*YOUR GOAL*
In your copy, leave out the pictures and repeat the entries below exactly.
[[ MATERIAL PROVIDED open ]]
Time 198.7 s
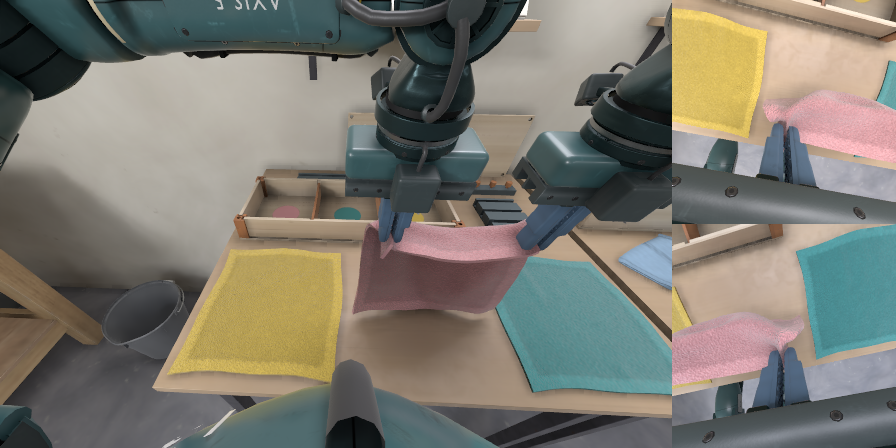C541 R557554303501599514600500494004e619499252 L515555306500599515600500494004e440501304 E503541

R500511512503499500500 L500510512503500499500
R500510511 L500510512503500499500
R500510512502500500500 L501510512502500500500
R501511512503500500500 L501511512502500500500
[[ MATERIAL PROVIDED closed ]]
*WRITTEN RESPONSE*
Time 198.7 s
C541 R557554303501599514600500494004e619499252 L515555306500599515600500494004e440501304 E503541

R500511512503499500500 L500510512503500499500
R500510511 L500510512503500499500
R500510512502500500500 L501510512502500500500
R501511512503500500500 L501511512502500500500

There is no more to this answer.